Re: Splitting a string based on a regex
by duff (Parson) on Feb 06, 2006 at 13:54 UTC

    Um, if you have a regular expression and want to split a string based on that regular expression, that's what split does. Am I missing something?

    update: here's some code (untested):

    # assuming you've got the RE in $re ... my @parts = split /(?=$re)/, $string;

    I used a zero-width look-ahead so that the text is split just before the part that matches as that seems to be your desire.

      Hmm thanks for the reply but I'm not sure I understand how this will work.
      The regular expression held in $exp looks like this
      (?-xism:(?ig:(?:create table ([a-z]|[_])+(?{$self->{m}=1})|insert \b([ +a-z]|[_])+\b (?{$self->{m}=3})|lock table(?{$self->{m}=0})|grant(?{$s +elf->{m}=2}))))
      If I understand your answer correctly (it's highly plausible that I don't !) you are suggesting that I split the line based on this regex ?
      So that makes the suggested code look like this ?
      my @parts = split /(?=(?-xism:(?ig:(?:create table ([a-z]|[_])+(?{$sel +f->{m}=1})|insert \b([a-z]|[_])+\b (?{$self->{m}=3})|lock table(?{$se +lf->{m}=0})|grant(?{$self->{m}=2})))))/, $text;
      I'm only just past novice stage with Perl but that doesn't look right to me ?
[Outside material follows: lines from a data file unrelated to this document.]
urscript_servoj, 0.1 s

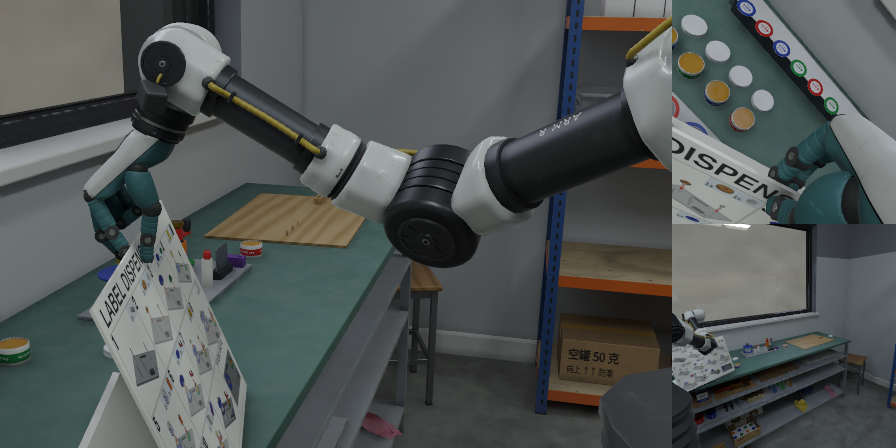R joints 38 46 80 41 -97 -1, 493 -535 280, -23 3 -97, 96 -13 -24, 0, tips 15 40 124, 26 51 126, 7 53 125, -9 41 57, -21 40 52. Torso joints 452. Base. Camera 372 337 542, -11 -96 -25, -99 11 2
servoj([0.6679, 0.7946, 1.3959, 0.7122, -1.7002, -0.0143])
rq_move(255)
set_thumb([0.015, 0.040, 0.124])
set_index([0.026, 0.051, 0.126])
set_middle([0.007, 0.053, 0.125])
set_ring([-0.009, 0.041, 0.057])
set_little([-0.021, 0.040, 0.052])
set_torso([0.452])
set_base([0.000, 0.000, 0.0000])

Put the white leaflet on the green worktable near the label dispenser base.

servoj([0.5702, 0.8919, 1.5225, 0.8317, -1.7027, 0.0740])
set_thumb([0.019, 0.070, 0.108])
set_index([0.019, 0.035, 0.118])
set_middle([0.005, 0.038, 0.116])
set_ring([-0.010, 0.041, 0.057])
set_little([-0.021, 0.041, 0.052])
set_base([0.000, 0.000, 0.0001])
        Well, that would work but I was thinking that you'd get the RE from Regexp::Assemble in a more direct way. Here's a complete, tested example:

        #!/usr/bin/perl use strict; use warnings; use Regexp::Assemble; open KEYS,"patterns" or die "Can't open the pattern file: $!"; my $exp = Regexp::Assemble ->new(flags => 'i',chomp => 1) ->add( <KEYS +> ); close KEYS; my $re = $exp->re; # store the assembled RE for l +ater while (my $text = <DATA>) { chomp($text); my @parts = split /(?=$re)/, $text; # split based on stored RE for my $part (@parts) { print "line $.: $part\n"; } } exit; __DATA__ insert newtab values(1) drop table newtab create table XXXX (field1 int null) insert XXXX values(1) grant select + on XXXX to sa drop table XXXX create table XXXX (field1 int null) insert XXXX values(1) grant select + on XXXX to sa drop table XXXX rollback tran create table XXXX (field1 int null) sp_help XXXX insert XXXX values(1) grant select on XXXX to sa drop table XXXX rollb +ack tran lock table cDsnJbgnd..smfJwDlwb in share mode

        I didn't write this earlier because I hadn't installed or read the docs to Regexp::Assemble yet. Also, I removed the /g flag that you passed to Regexp::Assemble->new as perl told me that it was a useless use.

        As I suspected it's my lack of knowledge that's the problem. I figured it out.